Nobody changed Chapter 7 recently to make such a change and as indicated by @edgargabriel files have the same behavior, which indicates that the MPI standard has been consistent with the use of MPI_Info. Moreover, I don't think this is contradictory to the MPI_Info description in Chapter 10, as here it describes the generic aspect of an MPI_Info, aka. being a generic (key, value) store while manipulated as an object by itself. Users should be able to pass such an object around, and cache whatever they need into it. However, once such an MPI_Info object is attached to another MPI object, the (key, value) tuples get selectively copied into the other MPI object.

To summarize, MPI_Info is a generic storage but communicator and files are not, and OMPI exhibits the behavior specified by the MPI standard.

bosilca avatar Sep 13 '24 16:09 bosilca

We're planning to discuss this issue at the next I/O WG meeting, on Oct. 3, at 2:30pm CT. Probably will be @edgargabriel , @devreal , Neil Fortner, and myself, at least. Would anyone else like specifics for the WG meeting so that they can attend?

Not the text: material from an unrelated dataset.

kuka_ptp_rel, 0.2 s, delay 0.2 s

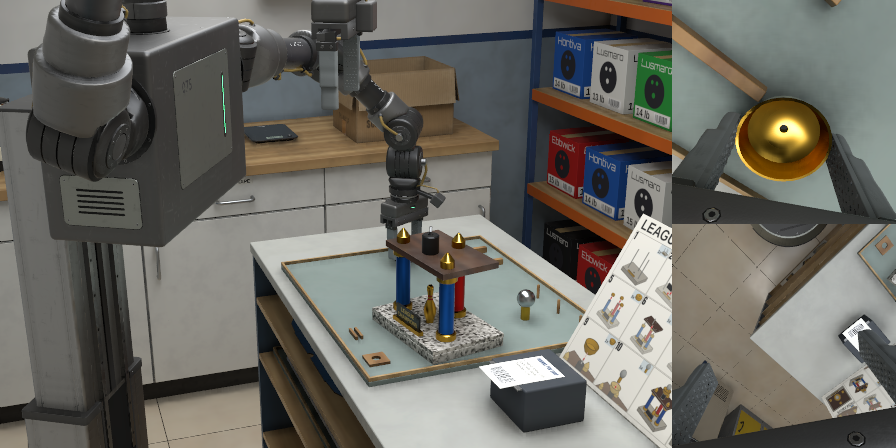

qkoziol avatar Sep 19 '24 20:09 qkoziol

I took a look at the code and it looks like the HDF5 test is only using MPI_Info_dup(). MPI_Comm_get_info() does not occur in the HDF5 source, and there are no files in that test. After calling MPI_Info_dup(), the test expects to get arbitrary user-set info keys back. MPI 4.1 Chapter 10 Page 477 Line 45 says:

MPI_INFO_DUP duplicates an existing info object, creating a new object, with the same ( key, value) pairs and the same ordering of keys.

Which to me, together with the line @jeffhammond posted, suggests it should copy all keys, even ones it doesn't recognize.

Interestingly, HDF5 notes the behavior @bosilca mentioned with respect to MPI_File_get_info() in H5FD_mpio_open() (H5FDmpio.c:884):

Copy hints in info_used into info. Note hints in info_used supersede info. There may be some hints set and used by HDF5 only, but not recognizable by MPI-IO. We need to keep them, as MPI_File_get_info() will remove any hints unrecognized by MPI-IO library underneath.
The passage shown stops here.